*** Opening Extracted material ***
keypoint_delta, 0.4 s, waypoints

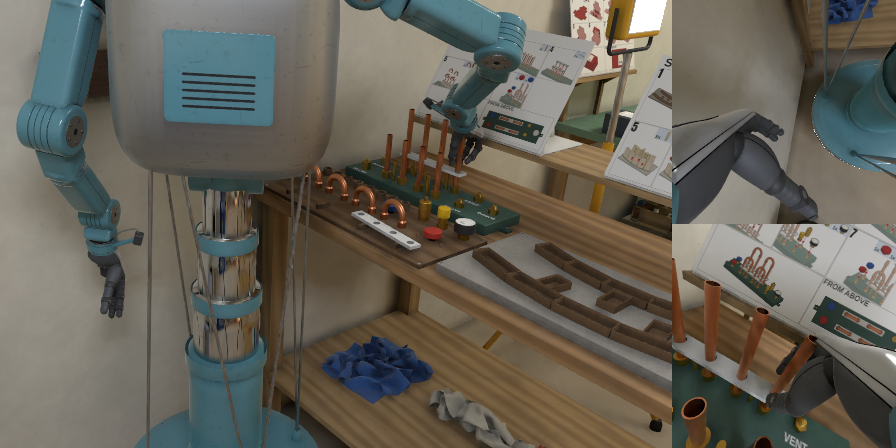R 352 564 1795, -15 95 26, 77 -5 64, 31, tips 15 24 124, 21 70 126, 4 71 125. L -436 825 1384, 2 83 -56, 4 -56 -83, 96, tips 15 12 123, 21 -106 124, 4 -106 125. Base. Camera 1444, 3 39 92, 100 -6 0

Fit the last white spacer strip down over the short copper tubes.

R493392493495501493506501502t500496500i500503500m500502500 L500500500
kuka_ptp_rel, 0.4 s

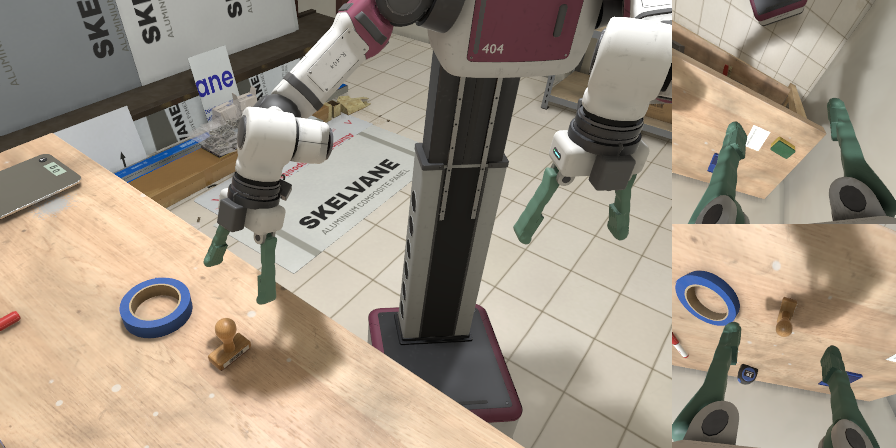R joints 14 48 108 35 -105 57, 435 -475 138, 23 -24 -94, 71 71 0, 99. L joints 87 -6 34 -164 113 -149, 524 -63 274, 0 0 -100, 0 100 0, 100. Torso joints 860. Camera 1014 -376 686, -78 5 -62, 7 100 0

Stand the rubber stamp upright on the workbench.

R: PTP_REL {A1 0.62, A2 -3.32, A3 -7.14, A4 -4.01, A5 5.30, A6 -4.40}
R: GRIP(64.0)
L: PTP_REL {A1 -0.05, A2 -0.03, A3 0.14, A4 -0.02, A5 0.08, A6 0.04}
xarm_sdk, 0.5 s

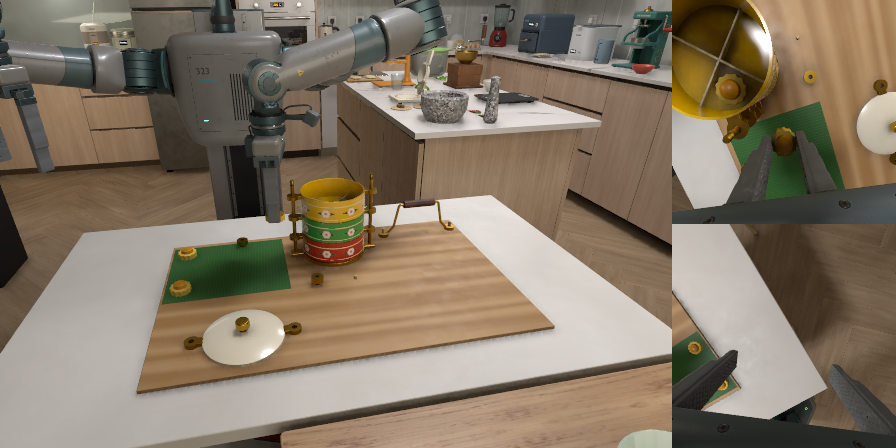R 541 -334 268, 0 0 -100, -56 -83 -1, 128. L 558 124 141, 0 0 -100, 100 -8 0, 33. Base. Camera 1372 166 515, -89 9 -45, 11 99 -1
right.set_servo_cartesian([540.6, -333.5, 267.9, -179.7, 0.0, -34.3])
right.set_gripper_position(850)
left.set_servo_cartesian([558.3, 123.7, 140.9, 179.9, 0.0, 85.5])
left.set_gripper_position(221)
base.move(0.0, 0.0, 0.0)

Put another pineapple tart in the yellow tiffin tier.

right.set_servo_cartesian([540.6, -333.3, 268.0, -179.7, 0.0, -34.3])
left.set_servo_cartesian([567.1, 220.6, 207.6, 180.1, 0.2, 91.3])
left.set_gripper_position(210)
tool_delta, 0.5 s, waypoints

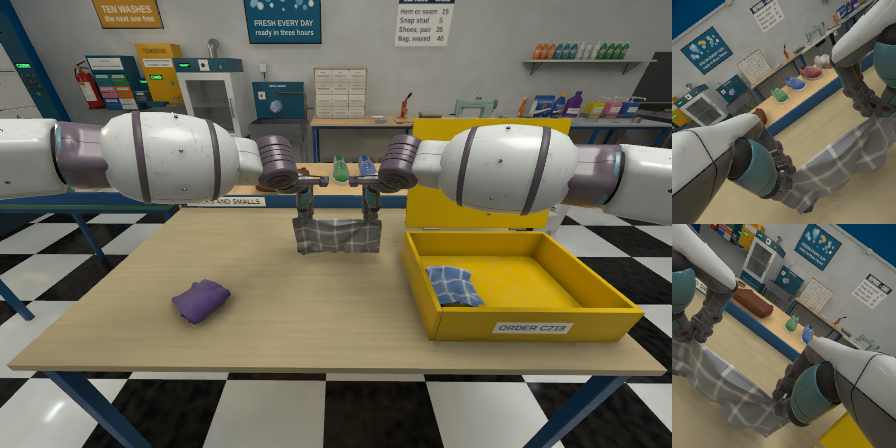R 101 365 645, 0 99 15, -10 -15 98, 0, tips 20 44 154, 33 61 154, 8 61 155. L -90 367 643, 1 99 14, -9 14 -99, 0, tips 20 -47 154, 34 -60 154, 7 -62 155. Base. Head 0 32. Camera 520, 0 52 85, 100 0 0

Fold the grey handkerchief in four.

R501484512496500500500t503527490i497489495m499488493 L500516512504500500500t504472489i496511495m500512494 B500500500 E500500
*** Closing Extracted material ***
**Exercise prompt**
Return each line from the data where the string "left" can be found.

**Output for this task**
left.set_servo_cartesian([558.3, 123.7, 140.9, 179.9, 0.0, 85.5])
left.set_gripper_position(221)
left.set_servo_cartesian([567.1, 220.6, 207.6, 180.1, 0.2, 91.3])
left.set_gripper_position(210)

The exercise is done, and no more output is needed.